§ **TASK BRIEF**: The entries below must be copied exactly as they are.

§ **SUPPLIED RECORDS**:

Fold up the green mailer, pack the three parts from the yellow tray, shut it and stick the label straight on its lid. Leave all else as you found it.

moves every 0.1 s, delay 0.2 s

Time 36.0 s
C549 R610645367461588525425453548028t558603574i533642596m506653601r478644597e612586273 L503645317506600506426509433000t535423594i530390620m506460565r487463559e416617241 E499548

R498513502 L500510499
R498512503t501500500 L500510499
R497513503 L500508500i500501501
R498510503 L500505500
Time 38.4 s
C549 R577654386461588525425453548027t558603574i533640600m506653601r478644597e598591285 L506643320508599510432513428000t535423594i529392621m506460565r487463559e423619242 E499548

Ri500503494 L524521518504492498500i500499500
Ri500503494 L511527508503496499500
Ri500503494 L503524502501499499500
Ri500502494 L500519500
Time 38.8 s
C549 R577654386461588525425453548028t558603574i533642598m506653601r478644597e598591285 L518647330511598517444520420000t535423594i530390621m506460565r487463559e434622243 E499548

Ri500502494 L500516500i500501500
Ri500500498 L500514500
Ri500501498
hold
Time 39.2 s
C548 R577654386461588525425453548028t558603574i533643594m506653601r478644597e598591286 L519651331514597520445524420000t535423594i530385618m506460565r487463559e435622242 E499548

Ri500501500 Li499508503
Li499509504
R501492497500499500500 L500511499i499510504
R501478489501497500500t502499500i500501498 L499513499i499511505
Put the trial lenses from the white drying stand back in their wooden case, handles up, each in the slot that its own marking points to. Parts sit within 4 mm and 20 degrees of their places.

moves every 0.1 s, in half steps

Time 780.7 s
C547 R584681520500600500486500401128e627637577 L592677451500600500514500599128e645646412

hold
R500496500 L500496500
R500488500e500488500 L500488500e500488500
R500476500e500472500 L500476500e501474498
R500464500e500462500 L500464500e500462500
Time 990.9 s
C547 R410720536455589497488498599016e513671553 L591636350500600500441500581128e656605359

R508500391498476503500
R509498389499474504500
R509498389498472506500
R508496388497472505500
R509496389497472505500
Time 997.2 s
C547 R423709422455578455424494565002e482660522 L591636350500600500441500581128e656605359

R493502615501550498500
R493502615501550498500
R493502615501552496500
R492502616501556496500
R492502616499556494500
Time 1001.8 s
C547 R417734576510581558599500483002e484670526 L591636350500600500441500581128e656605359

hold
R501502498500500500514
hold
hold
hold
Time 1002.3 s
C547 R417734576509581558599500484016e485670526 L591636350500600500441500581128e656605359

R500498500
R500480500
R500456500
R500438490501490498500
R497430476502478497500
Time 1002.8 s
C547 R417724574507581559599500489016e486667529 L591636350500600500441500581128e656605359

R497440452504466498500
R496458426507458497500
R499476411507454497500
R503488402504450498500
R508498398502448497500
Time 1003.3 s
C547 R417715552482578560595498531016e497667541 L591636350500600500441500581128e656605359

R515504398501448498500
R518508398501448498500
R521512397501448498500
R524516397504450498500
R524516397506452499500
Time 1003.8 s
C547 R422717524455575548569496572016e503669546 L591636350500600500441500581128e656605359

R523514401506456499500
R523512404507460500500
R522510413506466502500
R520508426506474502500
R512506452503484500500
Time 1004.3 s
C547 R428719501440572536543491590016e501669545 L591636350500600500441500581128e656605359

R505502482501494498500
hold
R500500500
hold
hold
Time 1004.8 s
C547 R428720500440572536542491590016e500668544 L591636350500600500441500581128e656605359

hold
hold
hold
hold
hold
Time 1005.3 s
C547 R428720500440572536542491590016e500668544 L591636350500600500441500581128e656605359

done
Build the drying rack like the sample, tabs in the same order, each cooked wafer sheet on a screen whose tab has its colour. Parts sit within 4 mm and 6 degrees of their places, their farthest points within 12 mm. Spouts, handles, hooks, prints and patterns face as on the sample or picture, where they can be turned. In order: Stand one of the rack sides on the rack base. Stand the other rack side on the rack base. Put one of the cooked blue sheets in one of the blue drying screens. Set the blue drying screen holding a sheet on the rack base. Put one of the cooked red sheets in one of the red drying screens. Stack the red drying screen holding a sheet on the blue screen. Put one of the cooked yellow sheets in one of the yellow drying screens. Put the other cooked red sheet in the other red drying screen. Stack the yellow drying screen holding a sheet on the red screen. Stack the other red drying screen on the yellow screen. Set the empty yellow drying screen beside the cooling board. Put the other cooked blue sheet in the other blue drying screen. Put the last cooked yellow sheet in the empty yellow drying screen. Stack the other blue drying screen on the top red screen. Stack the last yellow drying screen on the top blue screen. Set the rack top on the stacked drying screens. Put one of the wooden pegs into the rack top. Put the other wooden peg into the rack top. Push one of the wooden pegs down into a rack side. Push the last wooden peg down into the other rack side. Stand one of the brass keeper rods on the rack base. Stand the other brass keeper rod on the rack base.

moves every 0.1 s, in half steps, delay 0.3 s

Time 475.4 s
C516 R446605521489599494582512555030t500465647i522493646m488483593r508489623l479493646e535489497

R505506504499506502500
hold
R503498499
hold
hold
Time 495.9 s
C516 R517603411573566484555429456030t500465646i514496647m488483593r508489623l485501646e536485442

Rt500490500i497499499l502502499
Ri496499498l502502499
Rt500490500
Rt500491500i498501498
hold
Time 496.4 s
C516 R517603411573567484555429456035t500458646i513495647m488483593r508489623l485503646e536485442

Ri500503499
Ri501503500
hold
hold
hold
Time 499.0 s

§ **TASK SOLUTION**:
Fold up the green mailer, pack the three parts from the yellow tray, shut it and stick the label straight on its lid. Leave all else as you found it.

moves every 0.1 s, delay 0.2 s

Time 36.0 s
C549 R610645367461588525425453548028t558603574i533642596m506653601r478644597e612586273 L503645317506600506426509433000t535423594i530390620m506460565r487463559e416617241 E499548

R498513502 L500510499
R498512503t501500500 L500510499
R497513503 L500508500i500501501
R498510503 L500505500
Time 38.4 s
C549 R577654386461588525425453548027t558603574i533640600m506653601r478644597e598591285 L506643320508599510432513428000t535423594i529392621m506460565r487463559e423619242 E499548

Ri500503494 L524521518504492498500i500499500
Ri500503494 L511527508503496499500
Ri500503494 L503524502501499499500
Ri500502494 L500519500
Time 38.8 s
C549 R577654386461588525425453548028t558603574i533642598m506653601r478644597e598591285 L518647330511598517444520420000t535423594i530390621m506460565r487463559e434622243 E499548

Ri500502494 L500516500i500501500
Ri500500498 L500514500
Ri500501498
hold
Time 39.2 s
C548 R577654386461588525425453548028t558603574i533643594m506653601r478644597e598591286 L519651331514597520445524420000t535423594i530385618m506460565r487463559e435622242 E499548

Ri500501500 Li499508503
Li499509504
R501492497500499500500 L500511499i499510504
R501478489501497500500t502499500i500501498 L499513499i499511505
Put the trial lenses from the white drying stand back in their wooden case, handles up, each in the slot that its own marking points to. Parts sit within 4 mm and 20 degrees of their places.

moves every 0.1 s, in half steps

Time 780.7 s
C547 R584681520500600500486500401128e627637577 L592677451500600500514500599128e645646412

hold
R500496500 L500496500
R500488500e500488500 L500488500e500488500
R500476500e500472500 L500476500e501474498
R500464500e500462500 L500464500e500462500
Time 990.9 s
C547 R410720536455589497488498599016e513671553 L591636350500600500441500581128e656605359

R508500391498476503500
R509498389499474504500
R509498389498472506500
R508496388497472505500
R509496389497472505500
Time 997.2 s
C547 R423709422455578455424494565002e482660522 L591636350500600500441500581128e656605359

R493502615501550498500
R493502615501550498500
R493502615501552496500
R492502616501556496500
R492502616499556494500
Time 1001.8 s
C547 R417734576510581558599500483002e484670526 L591636350500600500441500581128e656605359

hold
R501502498500500500514
hold
hold
hold
Time 1002.3 s
C547 R417734576509581558599500484016e485670526 L591636350500600500441500581128e656605359

R500498500
R500480500
R500456500
R500438490501490498500
R497430476502478497500
Time 1002.8 s
C547 R417724574507581559599500489016e486667529 L591636350500600500441500581128e656605359

R497440452504466498500
R496458426507458497500
R499476411507454497500
R503488402504450498500
R508498398502448497500
Time 1003.3 s
C547 R417715552482578560595498531016e497667541 L591636350500600500441500581128e656605359

R515504398501448498500
R518508398501448498500
R521512397501448498500
R524516397504450498500
R524516397506452499500
Time 1003.8 s
C547 R422717524455575548569496572016e503669546 L591636350500600500441500581128e656605359

R523514401506456499500
R523512404507460500500
R522510413506466502500
R520508426506474502500
R512506452503484500500
Time 1004.3 s
C547 R428719501440572536543491590016e501669545 L591636350500600500441500581128e656605359

R505502482501494498500
hold
R500500500
hold
hold
Time 1004.8 s
C547 R428720500440572536542491590016e500668544 L591636350500600500441500581128e656605359

hold
hold
hold
hold
hold
Time 1005.3 s
C547 R428720500440572536542491590016e500668544 L591636350500600500441500581128e656605359

done
Build the drying rack like the sample, tabs in the same order, each cooked wafer sheet on a screen whose tab has its colour. Parts sit within 4 mm and 6 degrees of their places, their farthest points within 12 mm. Spouts, handles, hooks, prints and patterns face as on the sample or picture, where they can be turned. In order: Stand one of the rack sides on the rack base. Stand the other rack side on the rack base. Put one of the cooked blue sheets in one of the blue drying screens. Set the blue drying screen holding a sheet on the rack base. Put one of the cooked red sheets in one of the red drying screens. Stack the red drying screen holding a sheet on the blue screen. Put one of the cooked yellow sheets in one of the yellow drying screens. Put the other cooked red sheet in the other red drying screen. Stack the yellow drying screen holding a sheet on the red screen. Stack the other red drying screen on the yellow screen. Set the empty yellow drying screen beside the cooling board. Put the other cooked blue sheet in the other blue drying screen. Put the last cooked yellow sheet in the empty yellow drying screen. Stack the other blue drying screen on the top red screen. Stack the last yellow drying screen on the top blue screen. Set the rack top on the stacked drying screens. Put one of the wooden pegs into the rack top. Put the other wooden peg into the rack top. Push one of the wooden pegs down into a rack side. Push the last wooden peg down into the other rack side. Stand one of the brass keeper rods on the rack base. Stand the other brass keeper rod on the rack base.

moves every 0.1 s, in half steps, delay 0.3 s

Time 475.4 s
C516 R446605521489599494582512555030t500465647i522493646m488483593r508489623l479493646e535489497

R505506504499506502500
hold
R503498499
hold
hold
Time 495.9 s
C516 R517603411573566484555429456030t500465646i514496647m488483593r508489623l485501646e536485442

Rt500490500i497499499l502502499
Ri496499498l502502499
Rt500490500
Rt500491500i498501498
hold
Time 496.4 s
C516 R517603411573567484555429456035t500458646i513495647m488483593r508489623l485503646e536485442

Ri500503499
Ri501503500
hold
hold
hold
Time 499.0 s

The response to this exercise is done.